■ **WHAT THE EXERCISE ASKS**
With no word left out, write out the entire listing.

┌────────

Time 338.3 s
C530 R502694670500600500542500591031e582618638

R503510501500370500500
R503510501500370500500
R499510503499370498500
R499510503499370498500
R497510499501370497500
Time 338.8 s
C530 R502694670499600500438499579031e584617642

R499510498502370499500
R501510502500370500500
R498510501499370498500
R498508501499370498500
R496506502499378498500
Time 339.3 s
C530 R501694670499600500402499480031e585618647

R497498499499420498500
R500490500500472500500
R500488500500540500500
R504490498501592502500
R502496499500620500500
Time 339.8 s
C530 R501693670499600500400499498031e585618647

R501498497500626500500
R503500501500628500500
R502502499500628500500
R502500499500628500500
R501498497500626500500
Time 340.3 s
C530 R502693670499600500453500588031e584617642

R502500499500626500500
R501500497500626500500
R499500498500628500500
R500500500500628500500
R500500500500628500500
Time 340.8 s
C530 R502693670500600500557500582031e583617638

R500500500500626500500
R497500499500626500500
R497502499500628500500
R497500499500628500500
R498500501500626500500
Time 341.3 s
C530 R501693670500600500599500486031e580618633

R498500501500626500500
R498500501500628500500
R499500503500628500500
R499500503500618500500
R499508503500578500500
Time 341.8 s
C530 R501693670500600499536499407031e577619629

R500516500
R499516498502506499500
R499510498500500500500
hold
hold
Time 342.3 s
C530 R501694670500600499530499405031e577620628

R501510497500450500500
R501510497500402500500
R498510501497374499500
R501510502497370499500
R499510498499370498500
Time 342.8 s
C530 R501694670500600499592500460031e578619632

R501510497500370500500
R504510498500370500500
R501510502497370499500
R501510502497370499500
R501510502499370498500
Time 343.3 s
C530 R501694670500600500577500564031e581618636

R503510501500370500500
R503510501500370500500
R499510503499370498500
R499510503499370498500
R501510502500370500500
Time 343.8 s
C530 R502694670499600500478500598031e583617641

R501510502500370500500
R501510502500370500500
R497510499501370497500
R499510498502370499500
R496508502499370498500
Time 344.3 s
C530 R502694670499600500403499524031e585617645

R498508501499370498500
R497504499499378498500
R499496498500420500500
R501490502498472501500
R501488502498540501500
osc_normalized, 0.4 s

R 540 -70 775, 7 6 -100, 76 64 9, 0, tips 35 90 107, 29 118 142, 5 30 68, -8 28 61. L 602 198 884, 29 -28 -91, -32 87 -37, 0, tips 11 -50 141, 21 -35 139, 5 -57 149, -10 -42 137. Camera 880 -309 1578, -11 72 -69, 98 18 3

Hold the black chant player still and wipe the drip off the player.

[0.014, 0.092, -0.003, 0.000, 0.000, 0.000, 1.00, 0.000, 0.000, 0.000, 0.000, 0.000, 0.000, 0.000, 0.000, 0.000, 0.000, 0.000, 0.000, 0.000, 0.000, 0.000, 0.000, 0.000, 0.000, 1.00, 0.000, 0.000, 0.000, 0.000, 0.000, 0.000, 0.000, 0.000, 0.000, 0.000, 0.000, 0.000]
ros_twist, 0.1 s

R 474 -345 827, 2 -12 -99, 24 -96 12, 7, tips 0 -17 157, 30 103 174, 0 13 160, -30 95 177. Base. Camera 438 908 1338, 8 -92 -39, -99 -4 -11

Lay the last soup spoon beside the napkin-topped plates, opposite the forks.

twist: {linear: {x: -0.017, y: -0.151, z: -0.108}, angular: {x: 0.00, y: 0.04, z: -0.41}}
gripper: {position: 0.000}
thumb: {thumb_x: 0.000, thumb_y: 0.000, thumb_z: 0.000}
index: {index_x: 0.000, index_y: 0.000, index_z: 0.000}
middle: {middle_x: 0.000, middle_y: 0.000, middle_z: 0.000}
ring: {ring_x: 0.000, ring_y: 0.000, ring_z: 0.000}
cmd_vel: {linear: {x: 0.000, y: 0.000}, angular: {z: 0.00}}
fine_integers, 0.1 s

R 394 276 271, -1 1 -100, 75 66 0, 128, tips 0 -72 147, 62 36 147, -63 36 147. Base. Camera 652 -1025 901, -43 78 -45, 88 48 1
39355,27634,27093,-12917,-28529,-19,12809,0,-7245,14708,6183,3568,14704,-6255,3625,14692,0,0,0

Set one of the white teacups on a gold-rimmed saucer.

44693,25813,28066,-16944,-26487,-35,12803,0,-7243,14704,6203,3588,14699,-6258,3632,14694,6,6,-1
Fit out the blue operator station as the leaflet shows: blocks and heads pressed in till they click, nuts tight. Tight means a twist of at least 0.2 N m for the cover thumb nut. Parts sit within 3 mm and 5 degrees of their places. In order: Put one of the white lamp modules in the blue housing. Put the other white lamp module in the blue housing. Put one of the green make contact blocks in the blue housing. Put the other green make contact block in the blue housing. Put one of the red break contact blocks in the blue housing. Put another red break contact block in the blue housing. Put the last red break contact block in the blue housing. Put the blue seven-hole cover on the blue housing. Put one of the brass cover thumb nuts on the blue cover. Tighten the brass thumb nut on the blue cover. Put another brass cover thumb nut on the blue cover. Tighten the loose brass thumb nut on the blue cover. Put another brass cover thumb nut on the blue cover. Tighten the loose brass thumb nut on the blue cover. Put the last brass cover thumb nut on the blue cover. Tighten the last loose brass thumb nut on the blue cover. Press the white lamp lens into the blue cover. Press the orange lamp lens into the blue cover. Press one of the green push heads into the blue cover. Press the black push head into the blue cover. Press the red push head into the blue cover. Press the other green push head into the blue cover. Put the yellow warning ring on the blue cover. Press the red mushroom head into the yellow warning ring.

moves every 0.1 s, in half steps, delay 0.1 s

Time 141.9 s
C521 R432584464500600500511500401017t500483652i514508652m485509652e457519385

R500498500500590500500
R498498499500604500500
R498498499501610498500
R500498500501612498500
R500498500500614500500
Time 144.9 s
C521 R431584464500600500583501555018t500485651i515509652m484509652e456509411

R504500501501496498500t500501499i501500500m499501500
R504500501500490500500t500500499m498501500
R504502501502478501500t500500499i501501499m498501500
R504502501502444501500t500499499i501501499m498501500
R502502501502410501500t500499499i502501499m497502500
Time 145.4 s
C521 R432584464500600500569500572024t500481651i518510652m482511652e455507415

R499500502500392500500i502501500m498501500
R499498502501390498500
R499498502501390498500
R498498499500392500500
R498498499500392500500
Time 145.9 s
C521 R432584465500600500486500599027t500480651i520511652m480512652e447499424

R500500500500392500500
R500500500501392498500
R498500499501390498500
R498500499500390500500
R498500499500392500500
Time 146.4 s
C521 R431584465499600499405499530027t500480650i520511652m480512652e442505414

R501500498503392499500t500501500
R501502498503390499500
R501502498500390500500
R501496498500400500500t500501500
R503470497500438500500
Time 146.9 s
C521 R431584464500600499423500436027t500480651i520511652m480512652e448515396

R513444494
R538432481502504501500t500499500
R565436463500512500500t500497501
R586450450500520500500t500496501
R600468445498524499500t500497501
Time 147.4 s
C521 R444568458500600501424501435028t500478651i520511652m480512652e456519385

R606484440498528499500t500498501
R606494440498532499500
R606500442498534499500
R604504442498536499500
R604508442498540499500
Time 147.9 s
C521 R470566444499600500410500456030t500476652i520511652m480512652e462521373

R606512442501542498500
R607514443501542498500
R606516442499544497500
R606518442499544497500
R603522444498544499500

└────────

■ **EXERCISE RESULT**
Time 338.3 s
C530 R502694670500600500542500591031e582618638

R503510501500370500500
R503510501500370500500
R499510503499370498500
R499510503499370498500
R497510499501370497500
Time 338.8 s
C530 R502694670499600500438499579031e584617642

R499510498502370499500
R501510502500370500500
R498510501499370498500
R498508501499370498500
R496506502499378498500
Time 339.3 s
C530 R501694670499600500402499480031e585618647

R497498499499420498500
R500490500500472500500
R500488500500540500500
R504490498501592502500
R502496499500620500500
Time 339.8 s
C530 R501693670499600500400499498031e585618647

R501498497500626500500
R503500501500628500500
R502502499500628500500
R502500499500628500500
R501498497500626500500
Time 340.3 s
C530 R502693670499600500453500588031e584617642

R502500499500626500500
R501500497500626500500
R499500498500628500500
R500500500500628500500
R500500500500628500500
Time 340.8 s
C530 R502693670500600500557500582031e583617638

R500500500500626500500
R497500499500626500500
R497502499500628500500
R497500499500628500500
R498500501500626500500
Time 341.3 s
C530 R501693670500600500599500486031e580618633

R498500501500626500500
R498500501500628500500
R499500503500628500500
R499500503500618500500
R499508503500578500500
Time 341.8 s
C530 R501693670500600499536499407031e577619629

R500516500
R499516498502506499500
R499510498500500500500
hold
hold
Time 342.3 s
C530 R501694670500600499530499405031e577620628

R501510497500450500500
R501510497500402500500
R498510501497374499500
R501510502497370499500
R499510498499370498500
Time 342.8 s
C530 R501694670500600499592500460031e578619632

R501510497500370500500
R504510498500370500500
R501510502497370499500
R501510502497370499500
R501510502499370498500
Time 343.3 s
C530 R501694670500600500577500564031e581618636

R503510501500370500500
R503510501500370500500
R499510503499370498500
R499510503499370498500
R501510502500370500500
Time 343.8 s
C530 R502694670499600500478500598031e583617641

R501510502500370500500
R501510502500370500500
R497510499501370497500
R499510498502370499500
R496508502499370498500
Time 344.3 s
C530 R502694670499600500403499524031e585617645

R498508501499370498500
R497504499499378498500
R499496498500420500500
R501490502498472501500
R501488502498540501500
osc_normalized, 0.4 s

R 540 -70 775, 7 6 -100, 76 64 9, 0, tips 35 90 107, 29 118 142, 5 30 68, -8 28 61. L 602 198 884, 29 -28 -91, -32 87 -37, 0, tips 11 -50 141, 21 -35 139, 5 -57 149, -10 -42 137. Camera 880 -309 1578, -11 72 -69, 98 18 3

Hold the black chant player still and wipe the drip off the player.

[0.014, 0.092, -0.003, 0.000, 0.000, 0.000, 1.00, 0.000, 0.000, 0.000, 0.000, 0.000, 0.000, 0.000, 0.000, 0.000, 0.000, 0.000, 0.000, 0.000, 0.000, 0.000, 0.000, 0.000, 0.000, 1.00, 0.000, 0.000, 0.000, 0.000, 0.000, 0.000, 0.000, 0.000, 0.000, 0.000, 0.000, 0.000]
ros_twist, 0.1 s

R 474 -345 827, 2 -12 -99, 24 -96 12, 7, tips 0 -17 157, 30 103 174, 0 13 160, -30 95 177. Base. Camera 438 908 1338, 8 -92 -39, -99 -4 -11

Lay the last soup spoon beside the napkin-topped plates, opposite the forks.

twist: {linear: {x: -0.017, y: -0.151, z: -0.108}, angular: {x: 0.00, y: 0.04, z: -0.41}}
gripper: {position: 0.000}
thumb: {thumb_x: 0.000, thumb_y: 0.000, thumb_z: 0.000}
index: {index_x: 0.000, index_y: 0.000, index_z: 0.000}
middle: {middle_x: 0.000, middle_y: 0.000, middle_z: 0.000}
ring: {ring_x: 0.000, ring_y: 0.000, ring_z: 0.000}
cmd_vel: {linear: {x: 0.000, y: 0.000}, angular: {z: 0.00}}
fine_integers, 0.1 s

R 394 276 271, -1 1 -100, 75 66 0, 128, tips 0 -72 147, 62 36 147, -63 36 147. Base. Camera 652 -1025 901, -43 78 -45, 88 48 1
39355,27634,27093,-12917,-28529,-19,12809,0,-7245,14708,6183,3568,14704,-6255,3625,14692,0,0,0

Set one of the white teacups on a gold-rimmed saucer.

44693,25813,28066,-16944,-26487,-35,12803,0,-7243,14704,6203,3588,14699,-6258,3632,14694,6,6,-1
Fit out the blue operator station as the leaflet shows: blocks and heads pressed in till they click, nuts tight. Tight means a twist of at least 0.2 N m for the cover thumb nut. Parts sit within 3 mm and 5 degrees of their places. In order: Put one of the white lamp modules in the blue housing. Put the other white lamp module in the blue housing. Put one of the green make contact blocks in the blue housing. Put the other green make contact block in the blue housing. Put one of the red break contact blocks in the blue housing. Put another red break contact block in the blue housing. Put the last red break contact block in the blue housing. Put the blue seven-hole cover on the blue housing. Put one of the brass cover thumb nuts on the blue cover. Tighten the brass thumb nut on the blue cover. Put another brass cover thumb nut on the blue cover. Tighten the loose brass thumb nut on the blue cover. Put another brass cover thumb nut on the blue cover. Tighten the loose brass thumb nut on the blue cover. Put the last brass cover thumb nut on the blue cover. Tighten the last loose brass thumb nut on the blue cover. Press the white lamp lens into the blue cover. Press the orange lamp lens into the blue cover. Press one of the green push heads into the blue cover. Press the black push head into the blue cover. Press the red push head into the blue cover. Press the other green push head into the blue cover. Put the yellow warning ring on the blue cover. Press the red mushroom head into the yellow warning ring.

moves every 0.1 s, in half steps, delay 0.1 s

Time 141.9 s
C521 R432584464500600500511500401017t500483652i514508652m485509652e457519385

R500498500500590500500
R498498499500604500500
R498498499501610498500
R500498500501612498500
R500498500500614500500
Time 144.9 s
C521 R431584464500600500583501555018t500485651i515509652m484509652e456509411

R504500501501496498500t500501499i501500500m499501500
R504500501500490500500t500500499m498501500
R504502501502478501500t500500499i501501499m498501500
R504502501502444501500t500499499i501501499m498501500
R502502501502410501500t500499499i502501499m497502500
Time 145.4 s
C521 R432584464500600500569500572024t500481651i518510652m482511652e455507415

R499500502500392500500i502501500m498501500
R499498502501390498500
R499498502501390498500
R498498499500392500500
R498498499500392500500
Time 145.9 s
C521 R432584465500600500486500599027t500480651i520511652m480512652e447499424

R500500500500392500500
R500500500501392498500
R498500499501390498500
R498500499500390500500
R498500499500392500500
Time 146.4 s
C521 R431584465499600499405499530027t500480650i520511652m480512652e442505414

R501500498503392499500t500501500
R501502498503390499500
R501502498500390500500
R501496498500400500500t500501500
R503470497500438500500
Time 146.9 s
C521 R431584464500600499423500436027t500480651i520511652m480512652e448515396

R513444494
R538432481502504501500t500499500
R565436463500512500500t500497501
R586450450500520500500t500496501
R600468445498524499500t500497501
Time 147.4 s
C521 R444568458500600501424501435028t500478651i520511652m480512652e456519385

R606484440498528499500t500498501
R606494440498532499500
R606500442498534499500
R604504442498536499500
R604508442498540499500
Time 147.9 s
C521 R470566444499600500410500456030t500476652i520511652m480512652e462521373

R606512442501542498500
R607514443501542498500
R606516442499544497500
R606518442499544497500
R603522444498544499500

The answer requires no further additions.